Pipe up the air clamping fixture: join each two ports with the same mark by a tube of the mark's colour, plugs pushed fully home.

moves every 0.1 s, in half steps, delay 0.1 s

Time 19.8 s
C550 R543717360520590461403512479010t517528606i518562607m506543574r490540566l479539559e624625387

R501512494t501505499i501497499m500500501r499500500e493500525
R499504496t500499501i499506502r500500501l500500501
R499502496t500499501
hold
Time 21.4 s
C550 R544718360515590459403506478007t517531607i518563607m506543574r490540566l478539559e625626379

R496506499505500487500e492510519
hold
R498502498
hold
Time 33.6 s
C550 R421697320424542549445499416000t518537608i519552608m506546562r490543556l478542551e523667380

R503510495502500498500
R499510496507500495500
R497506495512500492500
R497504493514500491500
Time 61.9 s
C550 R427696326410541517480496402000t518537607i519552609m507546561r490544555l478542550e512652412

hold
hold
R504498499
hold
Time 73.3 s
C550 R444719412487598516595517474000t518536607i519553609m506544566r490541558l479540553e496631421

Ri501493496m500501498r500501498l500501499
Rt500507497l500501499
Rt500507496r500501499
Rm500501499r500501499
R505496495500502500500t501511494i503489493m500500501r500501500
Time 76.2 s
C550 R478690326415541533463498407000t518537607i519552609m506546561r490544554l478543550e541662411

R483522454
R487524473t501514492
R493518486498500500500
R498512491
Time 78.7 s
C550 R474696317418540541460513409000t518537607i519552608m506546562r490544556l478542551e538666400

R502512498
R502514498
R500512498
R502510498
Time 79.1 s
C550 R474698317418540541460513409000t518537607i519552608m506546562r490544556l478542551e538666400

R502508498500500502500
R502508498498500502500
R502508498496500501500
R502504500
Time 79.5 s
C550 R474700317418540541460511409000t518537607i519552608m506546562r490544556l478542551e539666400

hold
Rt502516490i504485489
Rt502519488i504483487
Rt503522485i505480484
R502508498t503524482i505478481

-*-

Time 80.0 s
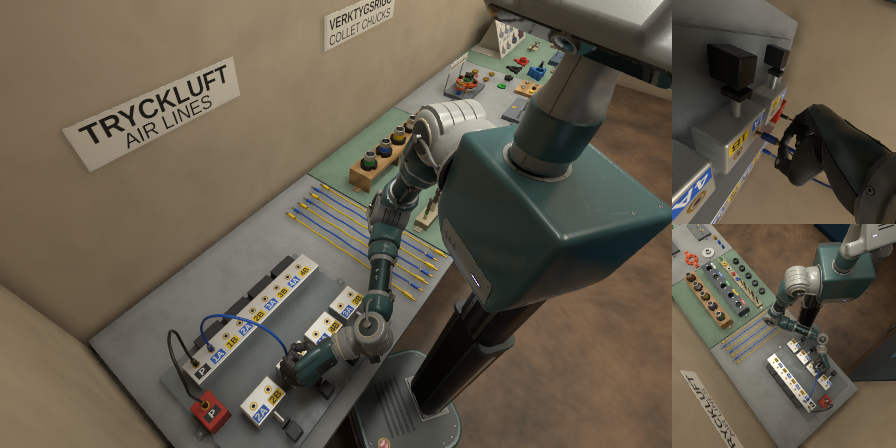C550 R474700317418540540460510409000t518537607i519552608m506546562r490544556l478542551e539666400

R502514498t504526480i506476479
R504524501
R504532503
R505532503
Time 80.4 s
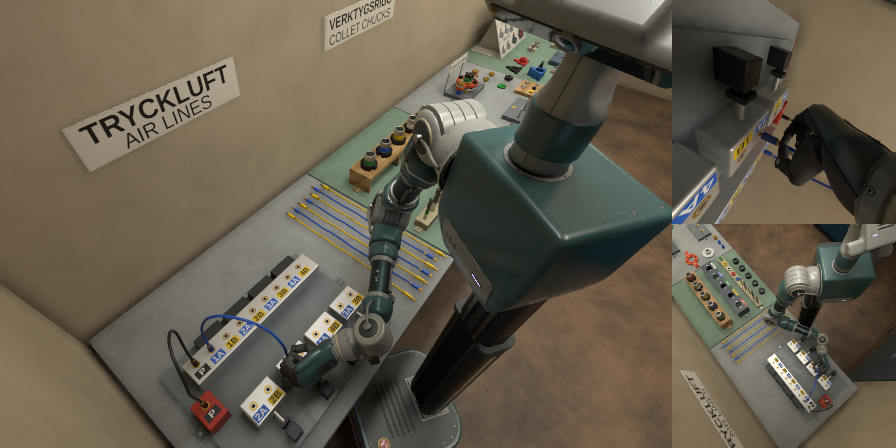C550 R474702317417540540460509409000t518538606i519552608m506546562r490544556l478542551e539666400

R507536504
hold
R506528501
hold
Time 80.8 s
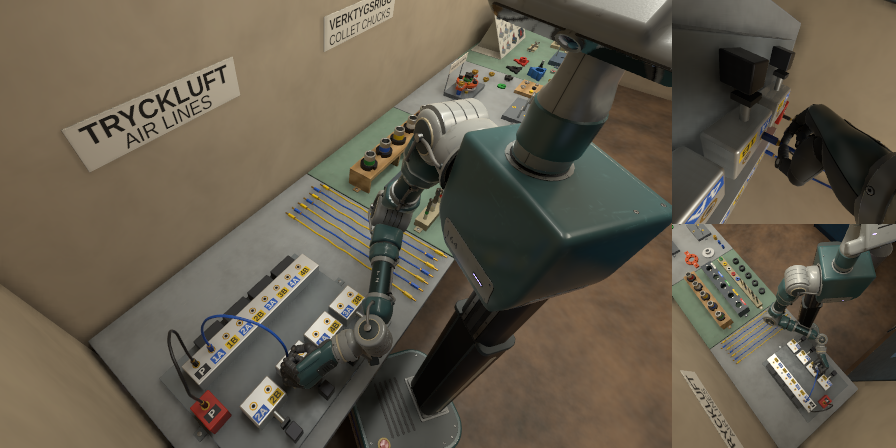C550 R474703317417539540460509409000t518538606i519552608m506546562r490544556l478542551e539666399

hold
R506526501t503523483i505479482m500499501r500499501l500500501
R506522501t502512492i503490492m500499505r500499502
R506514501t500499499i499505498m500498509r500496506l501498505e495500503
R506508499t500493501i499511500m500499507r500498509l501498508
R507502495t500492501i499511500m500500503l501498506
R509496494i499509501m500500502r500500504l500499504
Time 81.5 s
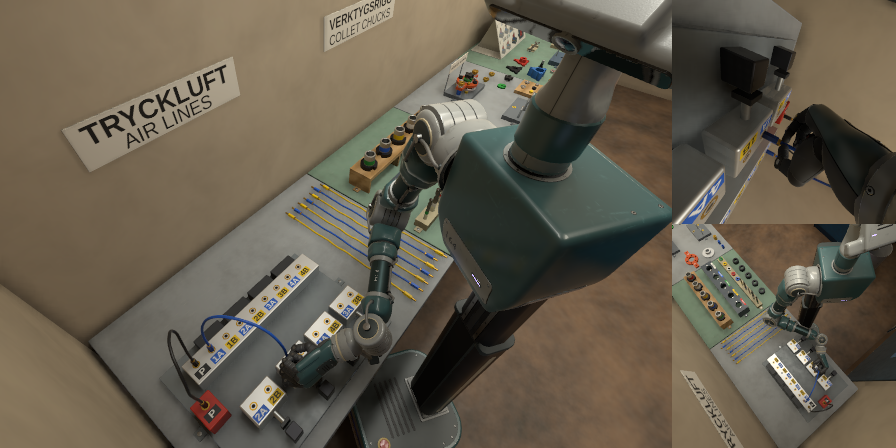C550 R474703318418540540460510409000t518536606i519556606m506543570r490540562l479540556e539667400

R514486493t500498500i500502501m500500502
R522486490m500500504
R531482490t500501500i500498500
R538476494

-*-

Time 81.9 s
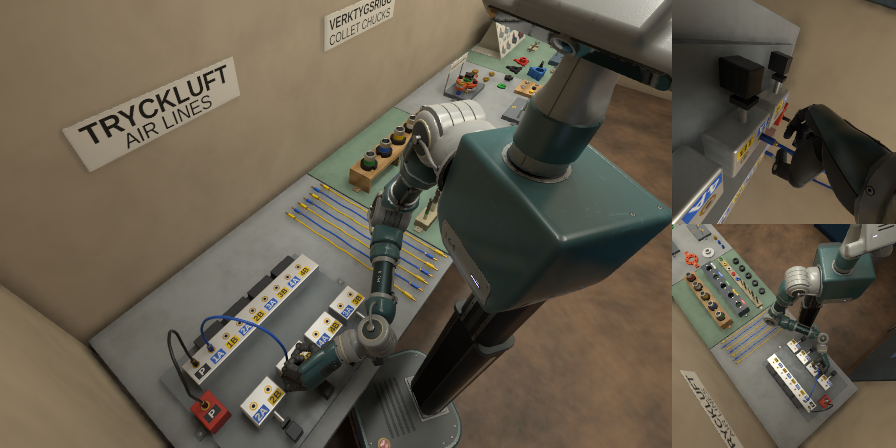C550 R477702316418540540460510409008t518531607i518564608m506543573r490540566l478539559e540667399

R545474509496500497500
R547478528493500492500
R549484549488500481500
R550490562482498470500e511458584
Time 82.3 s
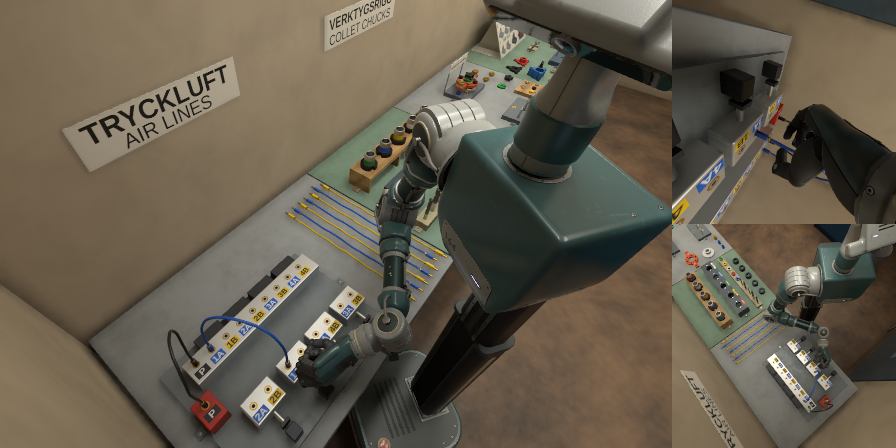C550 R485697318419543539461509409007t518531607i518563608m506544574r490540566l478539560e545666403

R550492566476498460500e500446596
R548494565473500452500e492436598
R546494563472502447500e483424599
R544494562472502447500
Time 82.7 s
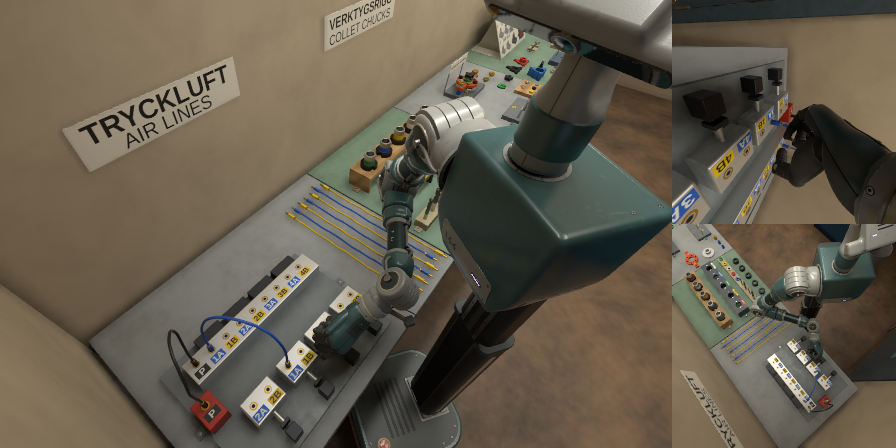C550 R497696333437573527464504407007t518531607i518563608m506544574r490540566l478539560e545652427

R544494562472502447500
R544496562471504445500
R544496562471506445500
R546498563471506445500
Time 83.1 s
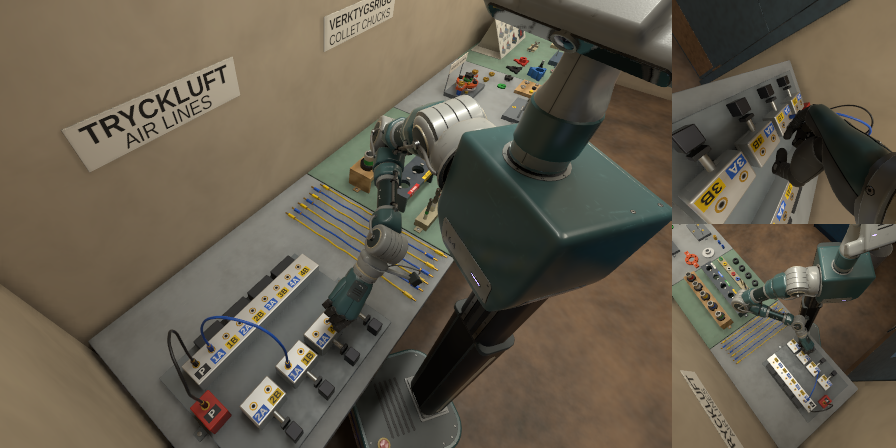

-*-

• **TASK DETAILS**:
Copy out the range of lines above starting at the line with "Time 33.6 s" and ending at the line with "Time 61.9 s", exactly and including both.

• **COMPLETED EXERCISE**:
Time 33.6 s
C550 R421697320424542549445499416000t518537608i519552608m506546562r490543556l478542551e523667380

R503510495502500498500
R499510496507500495500
R497506495512500492500
R497504493514500491500
Time 61.9 s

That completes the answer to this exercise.